黃真封大將軍,開府建衙,協助皇帝處理軍務。
大明二百六十年,於此終結,大秦時代降臨。
寢宮中。
止忙碌一日,卻覺疲乏,帝後自於榻上歇息。
“陛下!”陳圓圓志得意滿,“怎未封個爵位?便如有功之臣,自亦封爵獎賞。”
“未想與誰封個爵,一二代自亦做得英雄,卻當十數代後,便化成個蛀蟲便了!”唐惟一道。
“怎獎賞立功將士?”陳圓圓卻覺不可思議,“若無激勵,將士怎會用命?”
“立功將士,自亦賞他農墾公司股份也,止大秦不亡,子孫後代自亦衣食不愁!”唐惟一道。
“原來如此!”陳圓圓恍然,“止將公司股份分潤,自亦眾人監管,杜絕貪腐也!”
“便如大明之亡,實是分得太細,管的太寬,貪官汙吏自立名目,那懵懂百姓亦未知曉,止將這法度簡化,未著人鑽個空子,自亦天下太平矣!”唐惟一道。
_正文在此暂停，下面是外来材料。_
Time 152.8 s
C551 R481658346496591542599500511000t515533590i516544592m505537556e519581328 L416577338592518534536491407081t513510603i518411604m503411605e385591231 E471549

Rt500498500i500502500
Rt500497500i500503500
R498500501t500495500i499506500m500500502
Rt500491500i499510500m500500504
“陛下,卻聞昔日所言,自亦做個十九年皇帝,便自禪位,可是真的?”陳圓圓道。
“然也!”唐惟一道。
“止湛瀘二十歲,雖亦長成,卻擔不得那般重任,可否待他四十禪位?”陳圓圓道。
“若非嫌他小,我做個十年至尊,便自禪讓也!”唐惟一道。
“怎會如此?”陳圓圓怎舌,“便知權位之重,父子反目,骨肉相殘,陛下卻半點未放心上?”
“便如長生權位,二擇其一,該選哪個?”唐惟一道。
“自亦長生也!”陳圓圓道。
“止戀個權位,迷個心,怎可長生?”唐惟一道。
“亦知陛下之心,止做個皇帝,自亦為百姓謀福祉,開萬世太平也,止未悖良知本體,做不做皇帝,怎礙長生?”陳圓圓道。
“止我未生為帝之心,雖亦為百姓謀福祉,開萬世之太平,卻不願做個皇帝,止百姓富足,天下太平,誰做皇帝,又有何妨?”唐惟一道。
“怎知湛瀘願做個皇帝?他若如你般,未生個為帝之心呢?”陳圓圓道。
“止他生發個孝心,自亦知曉我心意,若他未生為帝之心,自亦生個太子養成,退位讓賢便了!”唐惟一道。
“旁人求之不可得的,怎於你心中,卻當個拖累?”陳圓圓歎道。
“卻知養兩個權臣為何?”唐惟一道。
“未知!亦心生疑惑也,止將那般重權付之二人,若子孫無能,江山危矣。”陳圓圓憂心道。
“卻該徐徐圖之,將那權勢盡釋之,止待百姓開個心智,自亦再無那權勢滔天的!”唐惟一道。
“皇兒便是登基,恐亦無權罷?”陳圓圓怎舌。
“止與他留個軍權便了,便如我,做個皇帝,亦領大元帥之職!”唐惟一道。
“這……”陳圓圓蹙眉。
“便如你這後位,實因你樂戶出身,自亦朝野難平,止我手握軍權,便有異聲,亦不敢發也!”唐惟一道。